Kontaktaufnahme im Internet-Chat

Der US-Konsul in Rio sagte, dass sein Land mehr als 100 Schulungen für insgesamt 3800 brasilianische Angehörige der Sicherheitskräfte durchführte: Um Cyber-Sicherheit ging es dabei, um Flughafenkontrollen, Drohnen und das Erkennen auffälligen Verhaltens, so James Story. Es waren US-Geheimdienste, die ihre brasilianischen Kollegen auf die nun festgesetzte Gruppe hinwiesen.
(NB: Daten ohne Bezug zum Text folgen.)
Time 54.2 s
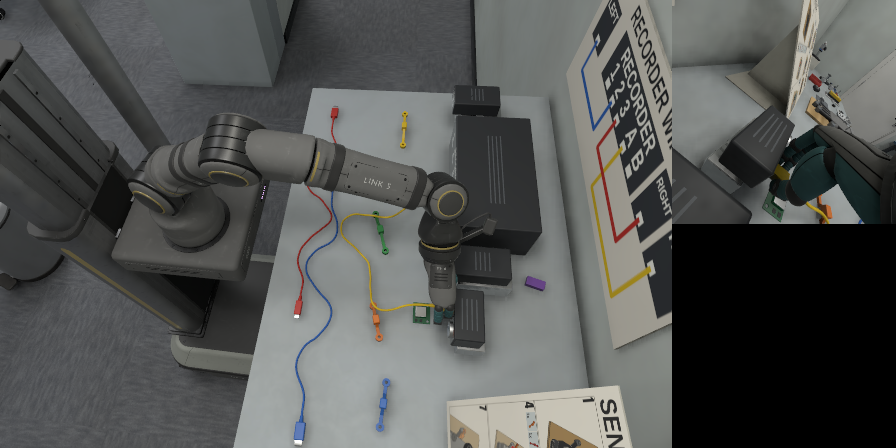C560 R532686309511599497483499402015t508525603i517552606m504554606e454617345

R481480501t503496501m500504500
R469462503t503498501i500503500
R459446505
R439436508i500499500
Deren Mitglieder, verstreut im ganzen Land lebend, hatten einander in Chats im Internet gefunden und nie persönlichen Kontakt gehabt. Zumeist junge Konvertiten, die sich – offenbar mit der Lektüre extremistischer Websites – radikalisierten.

Am östlichen Rande des berühmten Strandes von Copacabana schirmen bereits seit Anfang Juli Marinesoldaten die Beachvolleyball-Arena ab. Daneben baden entspannt Touristen im Wissen, dass dieser Strand noch nie so gut gesichert war.

Seit gestern, Montag, dürfen keine zivilen Helikopter mehr aufsteigen, bereits seit der Vorwoche gilt tagsüber ein Lkw-Fahrverbot für Zentrum und Südzone. Dennoch sind die Behörden beunruhigt. Die größte Gefahr gehe wohl von potenziellen Einzeltätern aus. Die Zeitung „O Globo“ meldet, der Geheimdienst habe 100 mögliche sogenannte „einsame Wölfe“ im Blick – Attentäter, die allein oder in kleinen Gruppen und ohne direkte Anbindung zu den IS-Strukturen zuschlagen.

Verschwundener Guantánamo-Häftling

Wegen eines Mannes sind Brasiliens Behörden besonders in Sorge: Der Libanese Jihad Ahmad Diyab, vormals Häftling Nummer 722 im US-Lager Guantánamo, verschwand im Juni im Grenzgebiet zwischen Uruguay und Brasilien. Er war einer von sechs Guantánamo-Insassen, die 2014 Asyl in Uruguay bekamen. Nun wird er in Brasilien mit Haftbefehl gesucht.